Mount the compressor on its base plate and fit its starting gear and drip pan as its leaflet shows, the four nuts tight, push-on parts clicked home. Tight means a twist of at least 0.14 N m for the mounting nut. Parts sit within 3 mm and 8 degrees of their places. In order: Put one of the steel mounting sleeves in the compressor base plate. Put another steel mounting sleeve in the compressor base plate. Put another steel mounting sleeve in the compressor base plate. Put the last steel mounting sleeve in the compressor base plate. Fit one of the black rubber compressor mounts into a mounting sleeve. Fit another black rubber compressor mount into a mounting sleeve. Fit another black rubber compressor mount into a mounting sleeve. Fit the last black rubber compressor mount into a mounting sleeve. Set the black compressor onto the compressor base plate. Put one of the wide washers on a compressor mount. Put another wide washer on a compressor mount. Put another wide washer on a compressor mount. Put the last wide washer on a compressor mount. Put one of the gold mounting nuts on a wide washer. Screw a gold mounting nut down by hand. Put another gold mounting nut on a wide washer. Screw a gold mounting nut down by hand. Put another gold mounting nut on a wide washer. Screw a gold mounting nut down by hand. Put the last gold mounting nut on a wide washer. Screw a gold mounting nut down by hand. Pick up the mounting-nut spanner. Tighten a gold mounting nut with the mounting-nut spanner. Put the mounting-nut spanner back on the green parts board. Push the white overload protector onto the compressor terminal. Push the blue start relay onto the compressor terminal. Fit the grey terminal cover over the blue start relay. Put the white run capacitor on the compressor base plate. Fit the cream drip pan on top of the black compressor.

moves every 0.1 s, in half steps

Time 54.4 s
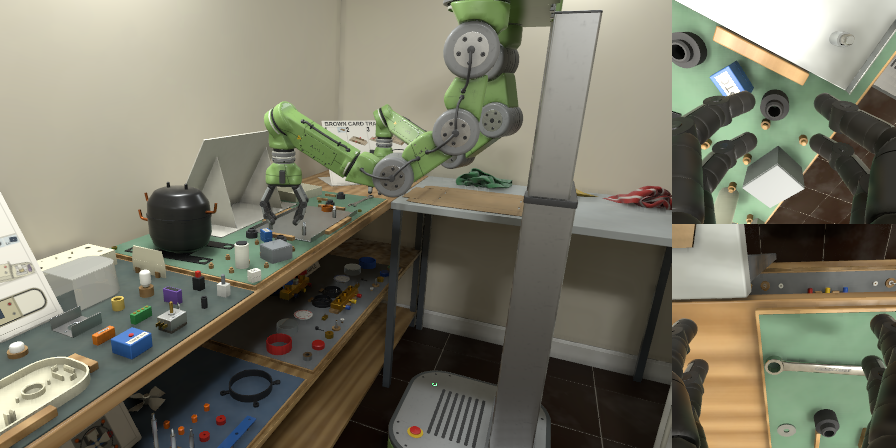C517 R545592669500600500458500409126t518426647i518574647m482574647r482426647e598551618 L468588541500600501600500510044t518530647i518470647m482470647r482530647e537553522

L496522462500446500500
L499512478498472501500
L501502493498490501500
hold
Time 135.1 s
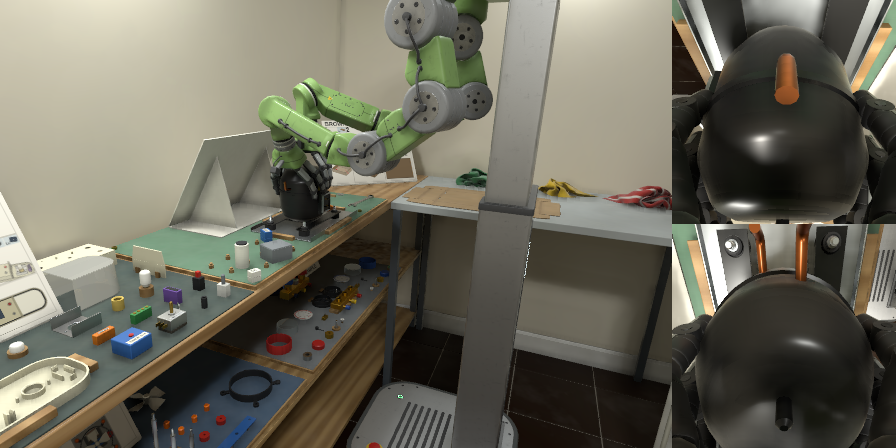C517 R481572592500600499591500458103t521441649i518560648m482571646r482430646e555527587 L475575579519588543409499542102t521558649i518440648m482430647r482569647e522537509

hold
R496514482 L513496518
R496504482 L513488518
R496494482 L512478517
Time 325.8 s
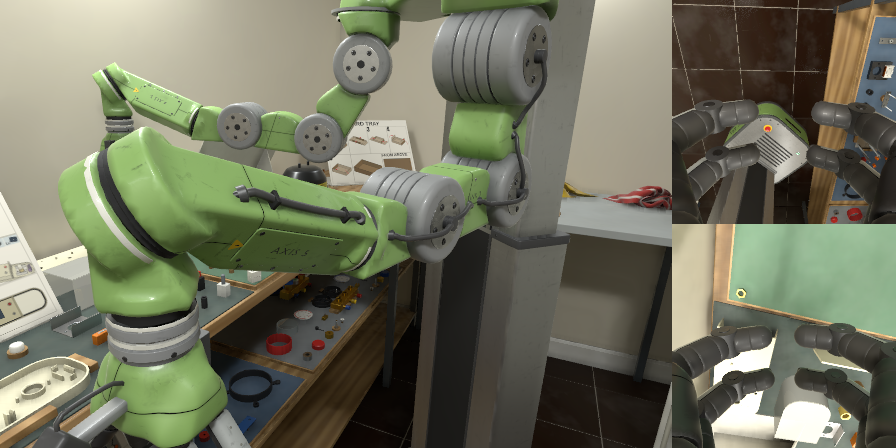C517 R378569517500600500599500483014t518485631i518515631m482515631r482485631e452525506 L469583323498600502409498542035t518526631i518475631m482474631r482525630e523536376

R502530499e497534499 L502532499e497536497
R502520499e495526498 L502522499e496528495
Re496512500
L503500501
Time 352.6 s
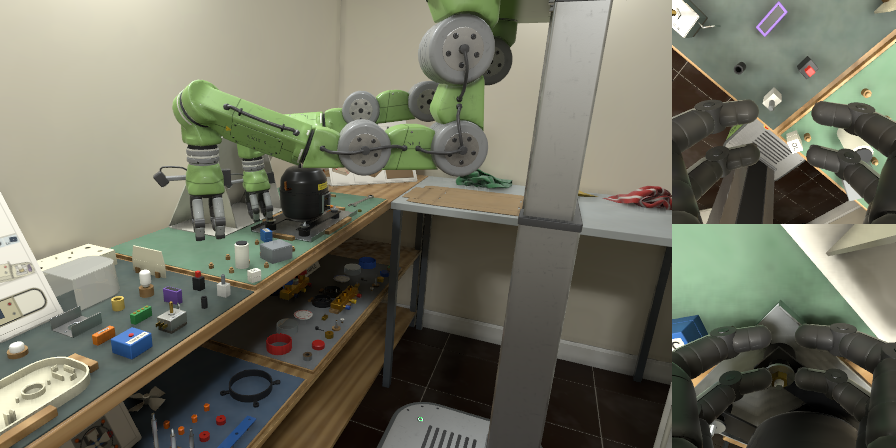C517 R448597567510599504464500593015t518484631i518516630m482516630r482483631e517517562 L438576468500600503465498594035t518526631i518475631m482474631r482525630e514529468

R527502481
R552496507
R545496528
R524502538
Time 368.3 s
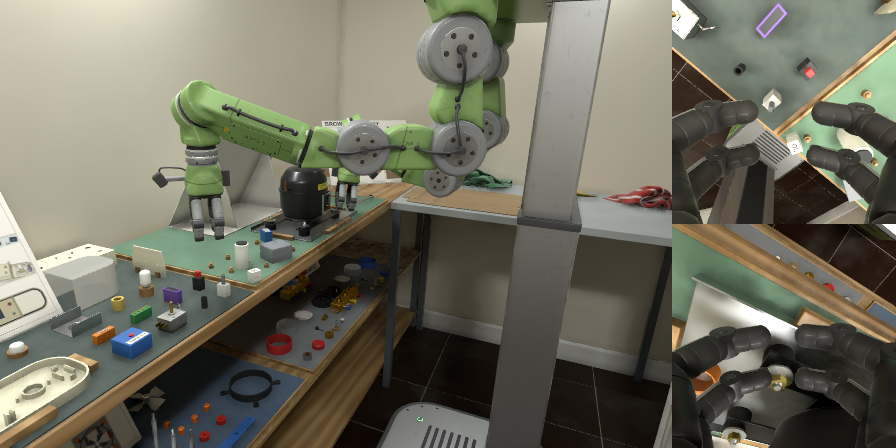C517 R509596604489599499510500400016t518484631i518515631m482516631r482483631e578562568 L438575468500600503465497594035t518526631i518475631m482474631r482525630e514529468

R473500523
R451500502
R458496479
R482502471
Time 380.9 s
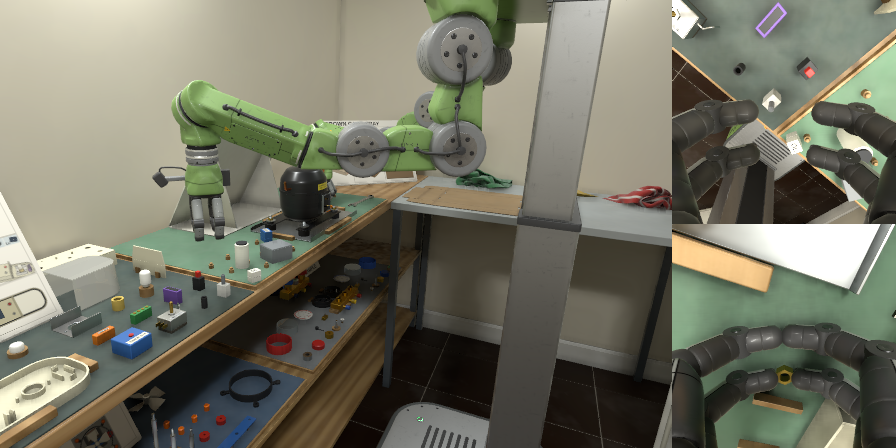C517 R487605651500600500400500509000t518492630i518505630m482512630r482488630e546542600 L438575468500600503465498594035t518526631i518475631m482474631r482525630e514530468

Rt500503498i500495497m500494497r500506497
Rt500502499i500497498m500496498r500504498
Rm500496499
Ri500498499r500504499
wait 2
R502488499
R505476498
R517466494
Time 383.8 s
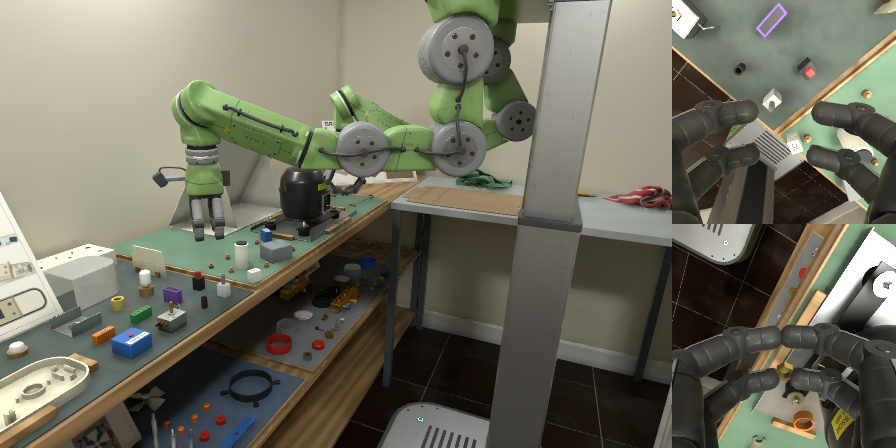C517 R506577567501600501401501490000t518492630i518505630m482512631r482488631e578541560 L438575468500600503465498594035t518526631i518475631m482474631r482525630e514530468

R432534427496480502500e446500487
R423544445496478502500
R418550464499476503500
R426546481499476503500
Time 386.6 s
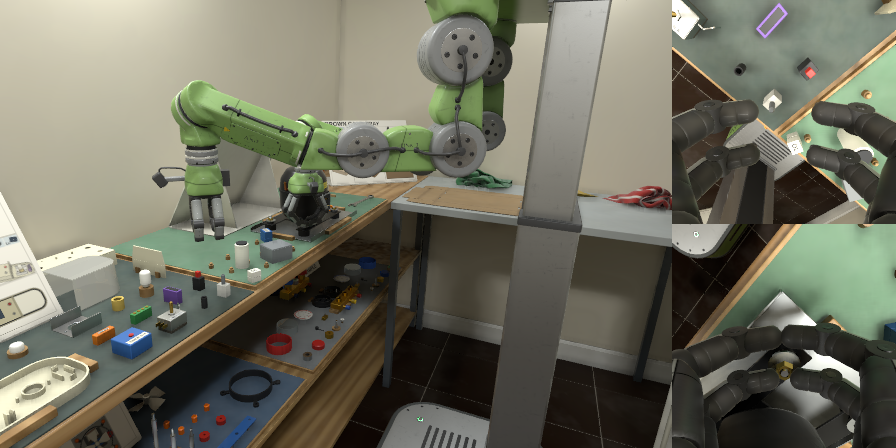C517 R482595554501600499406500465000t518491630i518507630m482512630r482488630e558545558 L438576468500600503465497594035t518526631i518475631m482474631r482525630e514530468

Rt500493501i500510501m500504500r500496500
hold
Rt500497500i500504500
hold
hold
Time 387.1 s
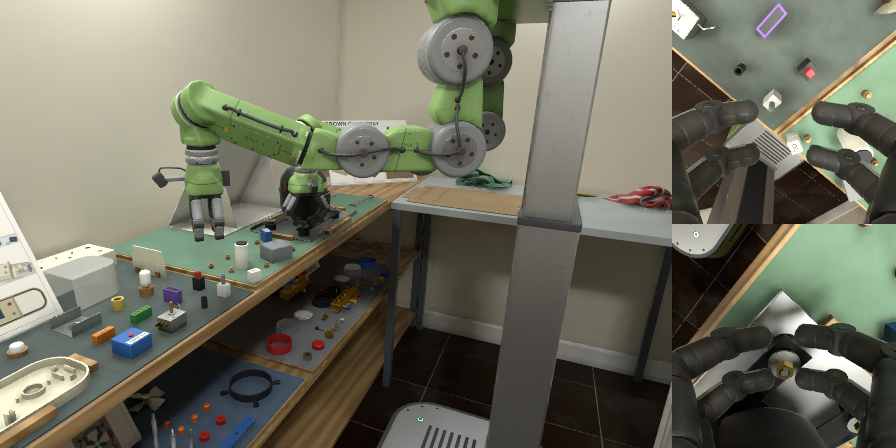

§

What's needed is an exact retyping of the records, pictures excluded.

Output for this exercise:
Mount the compressor on its base plate and fit its starting gear and drip pan as its leaflet shows, the four nuts tight, push-on parts clicked home. Tight means a twist of at least 0.14 N m for the mounting nut. Parts sit within 3 mm and 8 degrees of their places. In order: Put one of the steel mounting sleeves in the compressor base plate. Put another steel mounting sleeve in the compressor base plate. Put another steel mounting sleeve in the compressor base plate. Put the last steel mounting sleeve in the compressor base plate. Fit one of the black rubber compressor mounts into a mounting sleeve. Fit another black rubber compressor mount into a mounting sleeve. Fit another black rubber compressor mount into a mounting sleeve. Fit the last black rubber compressor mount into a mounting sleeve. Set the black compressor onto the compressor base plate. Put one of the wide washers on a compressor mount. Put another wide washer on a compressor mount. Put another wide washer on a compressor mount. Put the last wide washer on a compressor mount. Put one of the gold mounting nuts on a wide washer. Screw a gold mounting nut down by hand. Put another gold mounting nut on a wide washer. Screw a gold mounting nut down by hand. Put another gold mounting nut on a wide washer. Screw a gold mounting nut down by hand. Put the last gold mounting nut on a wide washer. Screw a gold mounting nut down by hand. Pick up the mounting-nut spanner. Tighten a gold mounting nut with the mounting-nut spanner. Put the mounting-nut spanner back on the green parts board. Push the white overload protector onto the compressor terminal. Push the blue start relay onto the compressor terminal. Fit the grey terminal cover over the blue start relay. Put the white run capacitor on the compressor base plate. Fit the cream drip pan on top of the black compressor.

moves every 0.1 s, in half steps

Time 54.4 s
C517 R545592669500600500458500409126t518426647i518574647m482574647r482426647e598551618 L468588541500600501600500510044t518530647i518470647m482470647r482530647e537553522

L496522462500446500500
L499512478498472501500
L501502493498490501500
hold
Time 135.1 s
C517 R481572592500600499591500458103t521441649i518560648m482571646r482430646e555527587 L475575579519588543409499542102t521558649i518440648m482430647r482569647e522537509

hold
R496514482 L513496518
R496504482 L513488518
R496494482 L512478517
Time 325.8 s
C517 R378569517500600500599500483014t518485631i518515631m482515631r482485631e452525506 L469583323498600502409498542035t518526631i518475631m482474631r482525630e523536376

R502530499e497534499 L502532499e497536497
R502520499e495526498 L502522499e496528495
Re496512500
L503500501
Time 352.6 s
C517 R448597567510599504464500593015t518484631i518516630m482516630r482483631e517517562 L438576468500600503465498594035t518526631i518475631m482474631r482525630e514529468

R527502481
R552496507
R545496528
R524502538
Time 368.3 s
C517 R509596604489599499510500400016t518484631i518515631m482516631r482483631e578562568 L438575468500600503465497594035t518526631i518475631m482474631r482525630e514529468

R473500523
R451500502
R458496479
R482502471
Time 380.9 s
C517 R487605651500600500400500509000t518492630i518505630m482512630r482488630e546542600 L438575468500600503465498594035t518526631i518475631m482474631r482525630e514530468

Rt500503498i500495497m500494497r500506497
Rt500502499i500497498m500496498r500504498
Rm500496499
Ri500498499r500504499
wait 2
R502488499
R505476498
R517466494
Time 383.8 s
C517 R506577567501600501401501490000t518492630i518505630m482512631r482488631e578541560 L438575468500600503465498594035t518526631i518475631m482474631r482525630e514530468

R432534427496480502500e446500487
R423544445496478502500
R418550464499476503500
R426546481499476503500
Time 386.6 s
C517 R482595554501600499406500465000t518491630i518507630m482512630r482488630e558545558 L438576468500600503465497594035t518526631i518475631m482474631r482525630e514530468

Rt500493501i500510501m500504500r500496500
hold
Rt500497500i500504500
hold
hold
Time 387.1 s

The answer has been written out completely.